Les habitants du Lac Rose s’opposent au projet de «ville verte» près de Dakar
Au Sénégal, la décision de lancer les travaux d’une « ville verte » au bord du Lac Rose, à proximité de la capitale Dakar, cristallise les tensions. Malgré les critiques et les mobilisations locales, les promoteurs du projet assurent que les constructions respectent les normes environnementales.
Les riverains, menés par le collectif de l’Arr Lac Rose, dénoncent une menace pour l’écosystème fragile du site. Pour eux, cette initiative, présentée comme écologique et durable, risque de détruire un rempart naturel contre l’avancée de l’océan, essentiel pour des milliers de personnes dépendant directement du lac.
Un projet controversé pour des milliers d’emplois et de touristes
Le collectif de protection du Lac Rose, dirigé par Ibrahima Mbaye, insiste sur l’impact économique et écologique du projet. Selon lui, la construction de cette « ville verte » mettrait en péril les moyens de subsistance de 6 000 travailleurs : ramasseurs de sel, restaurateurs, guides touristiques et autres acteurs locaux.
« On nous parle de ville verte, mais c’est surtout une opération marketing pour attirer des investisseurs », déclare Ibrahima Mbaye. Il ajoute que les dunes de sable et la végétation existante, plantée pour lutter contre l’érosion côtière, seraient détruites par des immeubles imposants, rendant le site peu attractif pour les touristes.
Les promoteurs promettent préservation et création d’emplois
La société égyptienne Casa Orascom, porteuse du projet, affirme que les travaux respecteront les engagements environnementaux pris avec les autorités sénégalaises.

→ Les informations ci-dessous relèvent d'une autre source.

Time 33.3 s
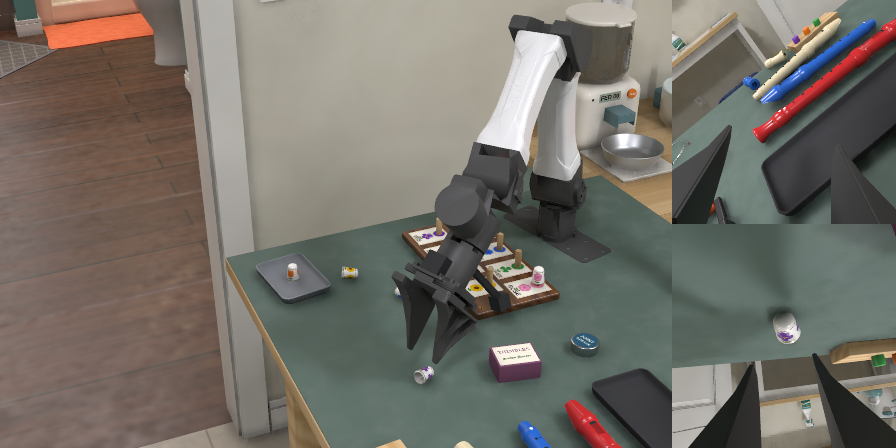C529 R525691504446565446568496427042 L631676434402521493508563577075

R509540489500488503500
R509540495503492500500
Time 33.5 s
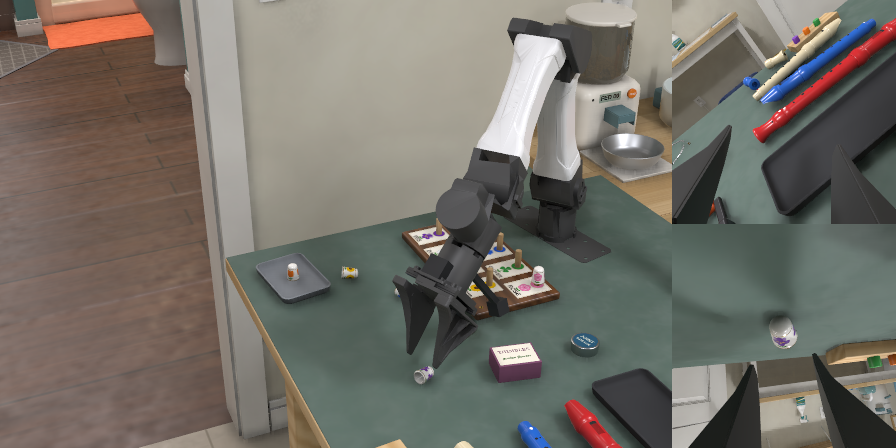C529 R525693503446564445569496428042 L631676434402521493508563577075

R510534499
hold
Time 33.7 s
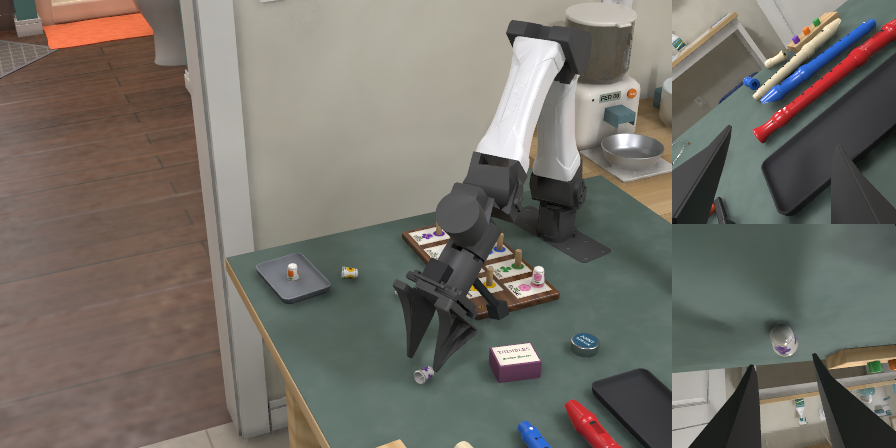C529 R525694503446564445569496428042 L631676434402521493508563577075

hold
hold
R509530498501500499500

Elle met en avant la création de 20 000 emplois directs et indirects liés au chantier.
« Nous sommes en mesure de construire tout en préservant », assure la cellule communication de Casa Orascom, contactée pour réagir. Malgré ces promesses, les opposants restent sceptiques, craignant que les promesses ne soient pas tenues.
Une mobilisation citoyenne pour sauver le Lac Rose
Les dernières heures ont été marquées par des publications en ligne, des rassemblements et des appels aux autorités. Ibrahima Mbaye et son collectif espèrent encore faire annuler le projet avant le début des travaux. Pour eux, la préservation du Lac Rose est une priorité, bien au-delà des promesses de modernité.